# Quantum Mechanic. penetration distance and probability Density

1. May 25, 2012

### bayan

1. The problem statement, all variables and given/known data

Assume that a typical electron in a piece of metallic sodium has energy $- E_{0}$ compared to a free electron, where $E_{0}$ is the 2.7 eV work function of sodium.

At what distance beyond the surface of the metal is the electron's probability density 20% of its value at the surface?

2. Relevant equations

$η=\frac{\hbar}{\sqrt{2m( U_{0} - E)}}$

$ψ_{(x)}=ψ_{edge} e^{-(x-L)/η}$

3. The attempt at a solution

I've assumed the surface of the sodium metal is the barrier. I have also assumed $U_{0}-E= 2.7eV$

Given that the probability density must be 20% at a distance from the surface I've used the following method to get my answer and want to check if my assumptions/work are correct.

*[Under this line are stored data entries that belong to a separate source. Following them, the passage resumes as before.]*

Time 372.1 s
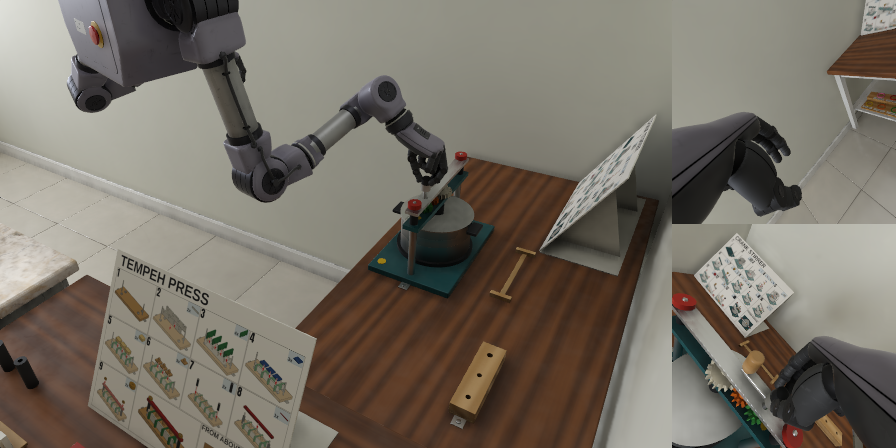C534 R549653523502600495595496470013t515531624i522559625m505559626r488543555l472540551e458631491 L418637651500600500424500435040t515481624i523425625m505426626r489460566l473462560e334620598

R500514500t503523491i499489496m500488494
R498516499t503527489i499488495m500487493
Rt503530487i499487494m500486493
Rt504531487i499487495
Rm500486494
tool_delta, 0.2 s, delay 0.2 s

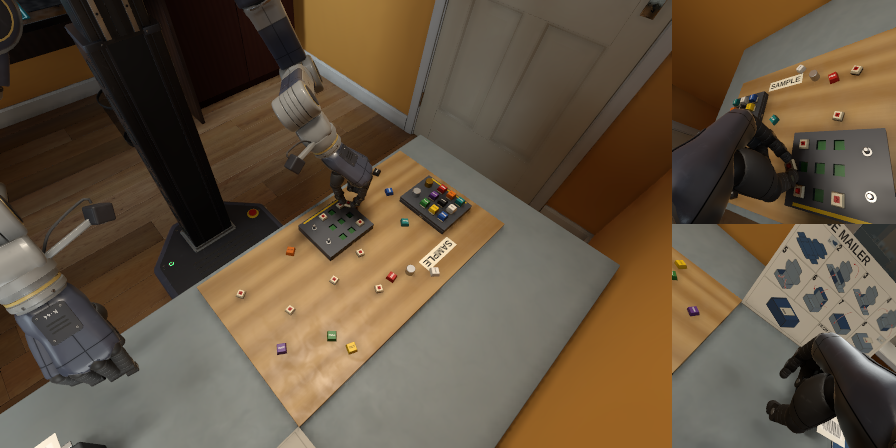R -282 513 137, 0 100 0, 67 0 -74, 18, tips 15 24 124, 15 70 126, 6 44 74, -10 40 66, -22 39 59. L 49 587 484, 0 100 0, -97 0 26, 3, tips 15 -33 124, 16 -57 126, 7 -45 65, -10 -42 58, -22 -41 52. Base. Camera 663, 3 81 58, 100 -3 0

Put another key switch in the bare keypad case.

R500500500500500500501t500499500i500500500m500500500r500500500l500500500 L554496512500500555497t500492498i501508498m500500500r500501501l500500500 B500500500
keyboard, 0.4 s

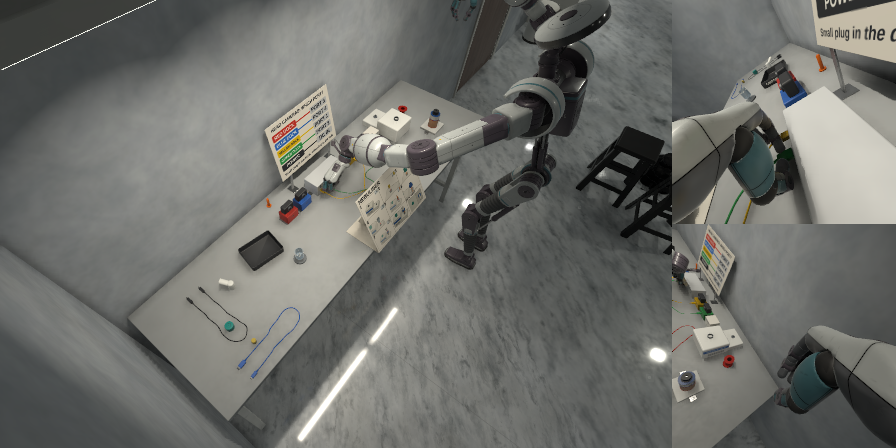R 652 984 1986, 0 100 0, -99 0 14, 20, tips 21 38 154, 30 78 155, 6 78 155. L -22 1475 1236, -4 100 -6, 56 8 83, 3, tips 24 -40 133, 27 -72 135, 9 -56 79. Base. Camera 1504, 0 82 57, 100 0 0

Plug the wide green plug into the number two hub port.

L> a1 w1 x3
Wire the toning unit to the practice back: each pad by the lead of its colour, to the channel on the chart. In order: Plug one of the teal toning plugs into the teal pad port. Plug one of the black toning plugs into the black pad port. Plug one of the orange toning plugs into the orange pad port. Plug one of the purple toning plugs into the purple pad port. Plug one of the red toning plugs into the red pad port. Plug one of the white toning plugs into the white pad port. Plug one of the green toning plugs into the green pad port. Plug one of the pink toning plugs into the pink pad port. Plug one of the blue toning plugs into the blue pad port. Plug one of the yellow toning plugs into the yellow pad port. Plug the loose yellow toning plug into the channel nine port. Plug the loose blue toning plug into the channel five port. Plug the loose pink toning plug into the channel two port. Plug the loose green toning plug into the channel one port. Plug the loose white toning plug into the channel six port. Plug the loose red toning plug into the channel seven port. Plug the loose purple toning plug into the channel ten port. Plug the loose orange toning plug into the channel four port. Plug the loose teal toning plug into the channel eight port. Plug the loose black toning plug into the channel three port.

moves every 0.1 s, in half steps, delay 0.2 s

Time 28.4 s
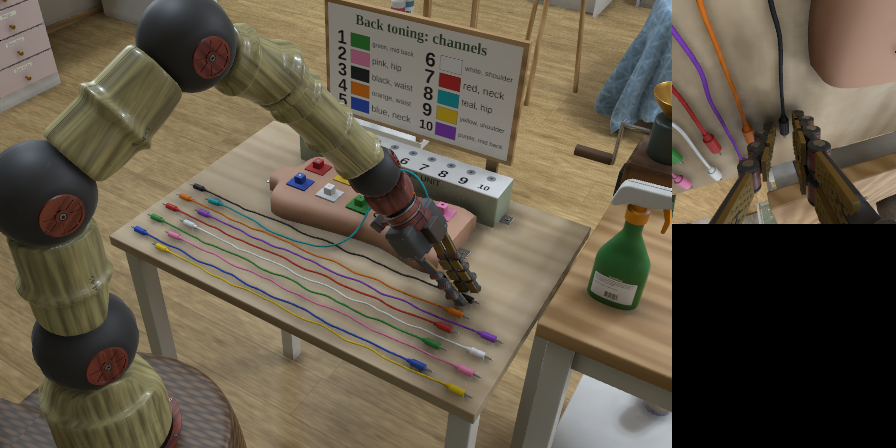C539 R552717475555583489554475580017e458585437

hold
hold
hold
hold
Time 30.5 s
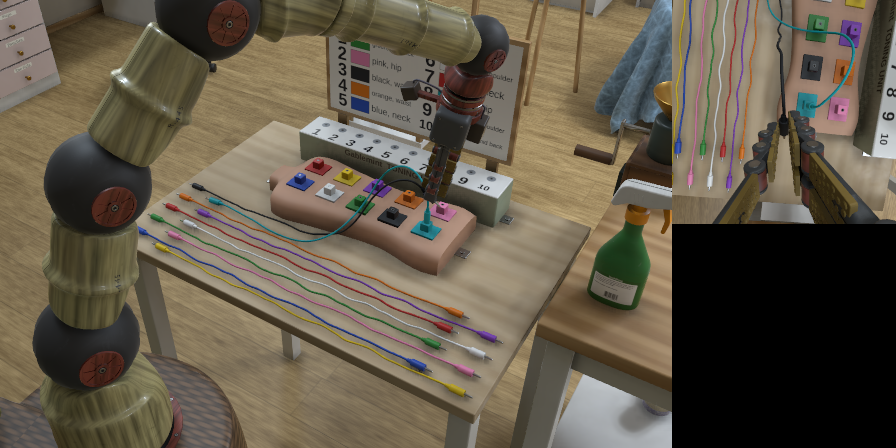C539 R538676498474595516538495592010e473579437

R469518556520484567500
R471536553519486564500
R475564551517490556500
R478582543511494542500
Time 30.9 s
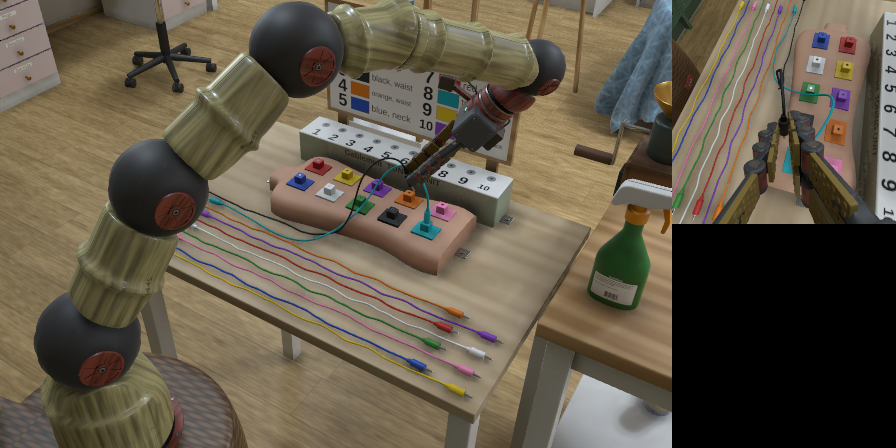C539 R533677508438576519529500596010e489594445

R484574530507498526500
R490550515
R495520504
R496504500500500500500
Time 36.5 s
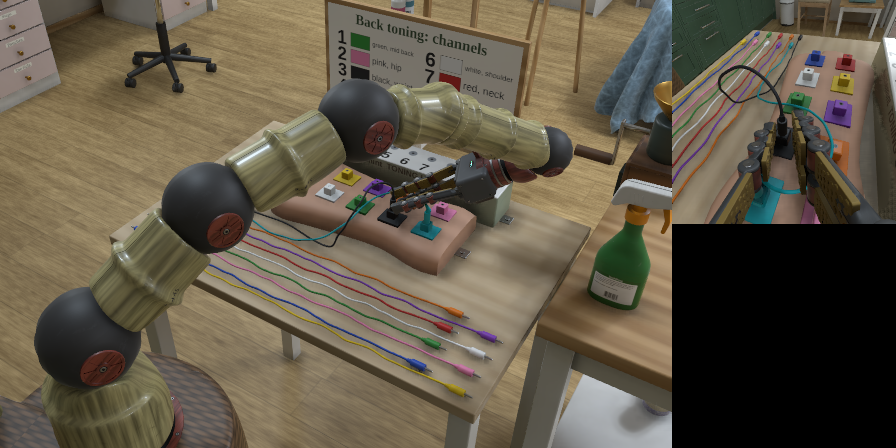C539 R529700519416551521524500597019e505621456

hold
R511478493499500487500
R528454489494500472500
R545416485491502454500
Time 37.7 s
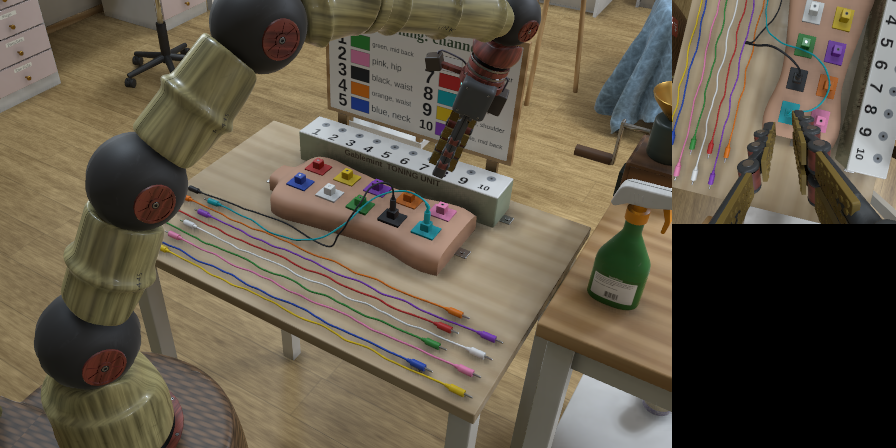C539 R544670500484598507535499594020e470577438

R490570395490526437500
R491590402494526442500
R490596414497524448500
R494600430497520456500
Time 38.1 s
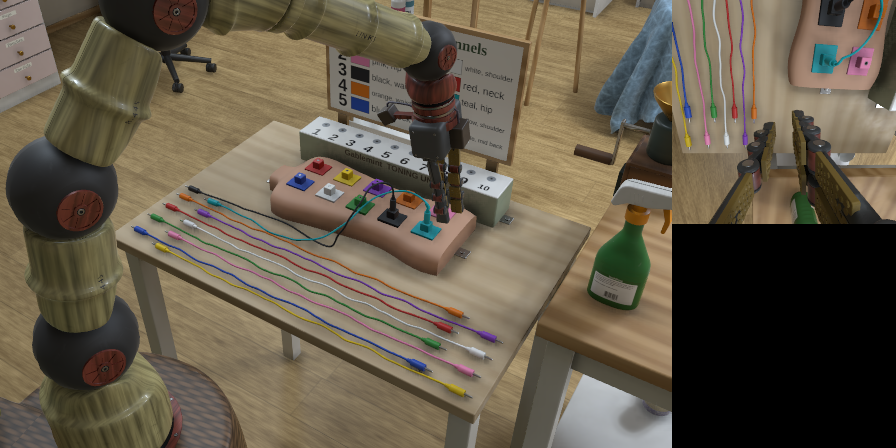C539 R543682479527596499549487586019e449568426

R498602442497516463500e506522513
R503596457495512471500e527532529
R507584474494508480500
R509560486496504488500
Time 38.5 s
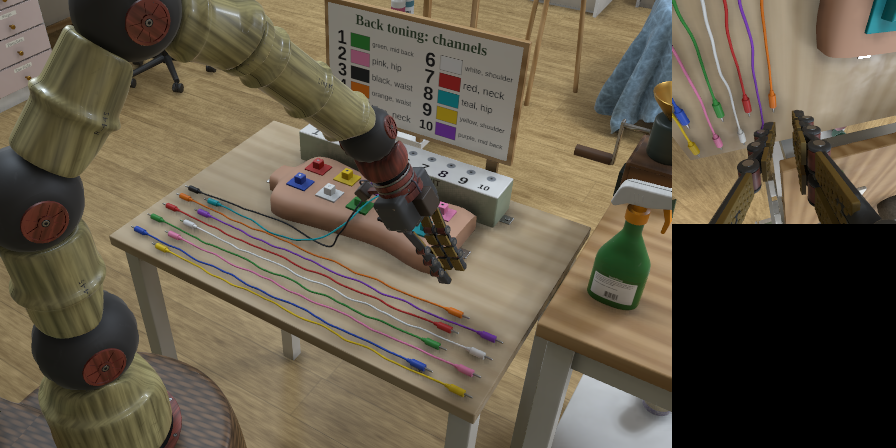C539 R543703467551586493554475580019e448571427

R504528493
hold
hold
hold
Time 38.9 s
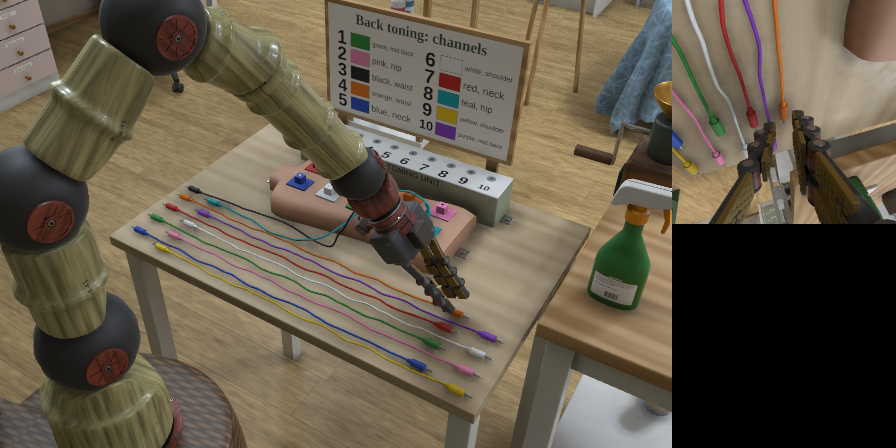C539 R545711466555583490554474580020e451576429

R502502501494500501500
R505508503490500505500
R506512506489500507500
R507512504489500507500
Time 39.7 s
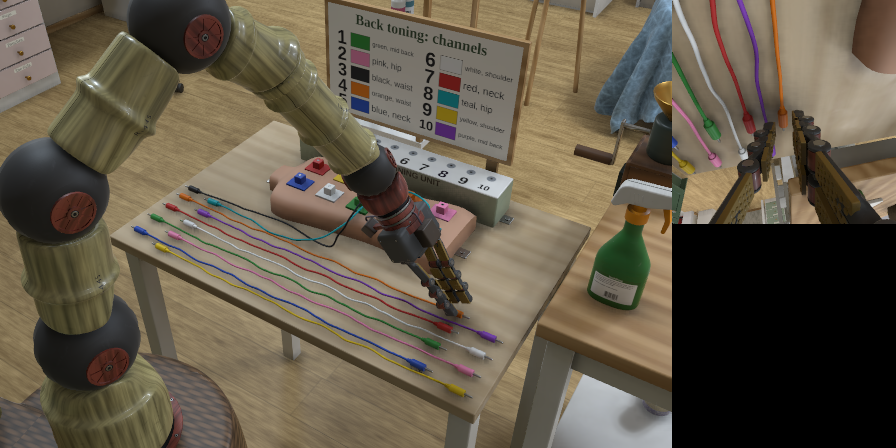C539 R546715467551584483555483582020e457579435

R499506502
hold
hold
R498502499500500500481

I've worked $η≈1.19*10^{-10}m$

Because I need probability density to be 20% of what it would be at the barrier I've done the following;

$0.2=|ψ|^{2}$

$ψ_{(x)}=ψ_{edge} e^{-(x-L)/η}$ ∴ $|ψ_{(x)}|^{2}=(ψ_{edge} e^{-(x-L)/η})^{2}$

$\sqrt{0.2}=ψ_{edge} e^{-(x-L)/η}$

Given x value is going to be x value of barrier + zη

$0.447=ψ_{edge} e^{-(zη)/η}$

$ln 0.447 =ψ_{edge} -(zη)/η$

$-0.805=ψ_{edge} -(zη)/η$

$-0.805=-z$

$z=0.805$

Would the answer be 0.805η (0.096 nm)

Any help would be greatly appreciated :)

Last edited: May 25, 2012
2. May 26, 2012

### bayan

Problem is now solved, the answer and method was correct